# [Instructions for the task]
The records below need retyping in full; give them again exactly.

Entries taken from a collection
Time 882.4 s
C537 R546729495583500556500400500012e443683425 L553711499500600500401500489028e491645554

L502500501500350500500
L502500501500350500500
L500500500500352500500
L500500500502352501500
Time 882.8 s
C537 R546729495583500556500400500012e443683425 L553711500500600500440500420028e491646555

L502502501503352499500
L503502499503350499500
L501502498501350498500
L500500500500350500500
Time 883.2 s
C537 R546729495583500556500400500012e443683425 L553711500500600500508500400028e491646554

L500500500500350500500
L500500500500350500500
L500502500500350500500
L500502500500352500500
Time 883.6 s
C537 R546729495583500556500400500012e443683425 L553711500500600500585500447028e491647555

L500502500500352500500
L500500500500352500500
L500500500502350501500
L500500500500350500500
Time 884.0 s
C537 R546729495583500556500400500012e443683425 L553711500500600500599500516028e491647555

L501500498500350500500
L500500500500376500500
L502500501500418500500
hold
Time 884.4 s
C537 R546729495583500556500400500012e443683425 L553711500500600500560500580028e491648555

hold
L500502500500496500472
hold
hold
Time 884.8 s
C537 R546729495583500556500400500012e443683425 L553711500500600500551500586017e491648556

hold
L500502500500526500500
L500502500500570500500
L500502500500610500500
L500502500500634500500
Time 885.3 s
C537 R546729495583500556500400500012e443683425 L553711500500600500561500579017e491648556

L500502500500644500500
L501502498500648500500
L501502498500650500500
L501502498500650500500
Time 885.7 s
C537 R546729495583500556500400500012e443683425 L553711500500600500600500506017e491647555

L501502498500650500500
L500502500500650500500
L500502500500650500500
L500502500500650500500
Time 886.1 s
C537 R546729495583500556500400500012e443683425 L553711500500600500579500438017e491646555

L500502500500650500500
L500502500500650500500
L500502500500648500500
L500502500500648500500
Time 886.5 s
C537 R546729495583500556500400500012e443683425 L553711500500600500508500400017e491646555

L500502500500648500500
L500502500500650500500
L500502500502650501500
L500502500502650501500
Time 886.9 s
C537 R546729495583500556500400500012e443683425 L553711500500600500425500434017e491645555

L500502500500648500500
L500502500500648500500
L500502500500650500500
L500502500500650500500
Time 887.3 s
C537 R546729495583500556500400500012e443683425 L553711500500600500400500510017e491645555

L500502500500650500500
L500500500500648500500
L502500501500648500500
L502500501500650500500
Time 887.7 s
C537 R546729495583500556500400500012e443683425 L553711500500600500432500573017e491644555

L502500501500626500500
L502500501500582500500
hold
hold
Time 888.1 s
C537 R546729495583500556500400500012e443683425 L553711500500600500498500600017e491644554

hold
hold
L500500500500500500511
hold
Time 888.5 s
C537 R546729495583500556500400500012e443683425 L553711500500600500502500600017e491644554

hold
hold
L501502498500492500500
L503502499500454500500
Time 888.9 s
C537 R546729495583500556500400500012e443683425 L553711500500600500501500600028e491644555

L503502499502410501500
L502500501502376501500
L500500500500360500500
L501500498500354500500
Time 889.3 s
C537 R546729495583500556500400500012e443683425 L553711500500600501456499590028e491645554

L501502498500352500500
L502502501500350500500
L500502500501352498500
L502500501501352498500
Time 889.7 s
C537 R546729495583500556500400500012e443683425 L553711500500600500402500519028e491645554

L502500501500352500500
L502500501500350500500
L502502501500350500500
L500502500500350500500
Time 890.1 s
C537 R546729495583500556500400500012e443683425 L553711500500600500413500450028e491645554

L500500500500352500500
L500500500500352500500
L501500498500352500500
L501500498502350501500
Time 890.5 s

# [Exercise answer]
Time 882.4 s
C537 R546729495583500556500400500012e443683425 L553711499500600500401500489028e491645554

L502500501500350500500
L502500501500350500500
L500500500500352500500
L500500500502352501500
Time 882.8 s
C537 R546729495583500556500400500012e443683425 L553711500500600500440500420028e491646555

L502502501503352499500
L503502499503350499500
L501502498501350498500
L500500500500350500500
Time 883.2 s
C537 R546729495583500556500400500012e443683425 L553711500500600500508500400028e491646554

L500500500500350500500
L500500500500350500500
L500502500500350500500
L500502500500352500500
Time 883.6 s
C537 R546729495583500556500400500012e443683425 L553711500500600500585500447028e491647555

L500502500500352500500
L500500500500352500500
L500500500502350501500
L500500500500350500500
Time 884.0 s
C537 R546729495583500556500400500012e443683425 L553711500500600500599500516028e491647555

L501500498500350500500
L500500500500376500500
L502500501500418500500
hold
Time 884.4 s
C537 R546729495583500556500400500012e443683425 L553711500500600500560500580028e491648555

hold
L500502500500496500472
hold
hold
Time 884.8 s
C537 R546729495583500556500400500012e443683425 L553711500500600500551500586017e491648556

hold
L500502500500526500500
L500502500500570500500
L500502500500610500500
L500502500500634500500
Time 885.3 s
C537 R546729495583500556500400500012e443683425 L553711500500600500561500579017e491648556

L500502500500644500500
L501502498500648500500
L501502498500650500500
L501502498500650500500
Time 885.7 s
C537 R546729495583500556500400500012e443683425 L553711500500600500600500506017e491647555

L501502498500650500500
L500502500500650500500
L500502500500650500500
L500502500500650500500
Time 886.1 s
C537 R546729495583500556500400500012e443683425 L553711500500600500579500438017e491646555

L500502500500650500500
L500502500500650500500
L500502500500648500500
L500502500500648500500
Time 886.5 s
C537 R546729495583500556500400500012e443683425 L553711500500600500508500400017e491646555

L500502500500648500500
L500502500500650500500
L500502500502650501500
L500502500502650501500
Time 886.9 s
C537 R546729495583500556500400500012e443683425 L553711500500600500425500434017e491645555

L500502500500648500500
L500502500500648500500
L500502500500650500500
L500502500500650500500
Time 887.3 s
C537 R546729495583500556500400500012e443683425 L553711500500600500400500510017e491645555

L500502500500650500500
L500500500500648500500
L502500501500648500500
L502500501500650500500
Time 887.7 s
C537 R546729495583500556500400500012e443683425 L553711500500600500432500573017e491644555

L502500501500626500500
L502500501500582500500
hold
hold
Time 888.1 s
C537 R546729495583500556500400500012e443683425 L553711500500600500498500600017e491644554

hold
hold
L500500500500500500511
hold
Time 888.5 s
C537 R546729495583500556500400500012e443683425 L553711500500600500502500600017e491644554

hold
hold
L501502498500492500500
L503502499500454500500
Time 888.9 s
C537 R546729495583500556500400500012e443683425 L553711500500600500501500600028e491644555

L503502499502410501500
L502500501502376501500
L500500500500360500500
L501500498500354500500
Time 889.3 s
C537 R546729495583500556500400500012e443683425 L553711500500600501456499590028e491645554

L501502498500352500500
L502502501500350500500
L500502500501352498500
L502500501501352498500
Time 889.7 s
C537 R546729495583500556500400500012e443683425 L553711500500600500402500519028e491645554

L502500501500352500500
L502500501500350500500
L502502501500350500500
L500502500500350500500
Time 890.1 s
C537 R546729495583500556500400500012e443683425 L553711500500600500413500450028e491645554

L500500500500352500500
L500500500500352500500
L501500498500352500500
L501500498502350501500
Time 890.5 s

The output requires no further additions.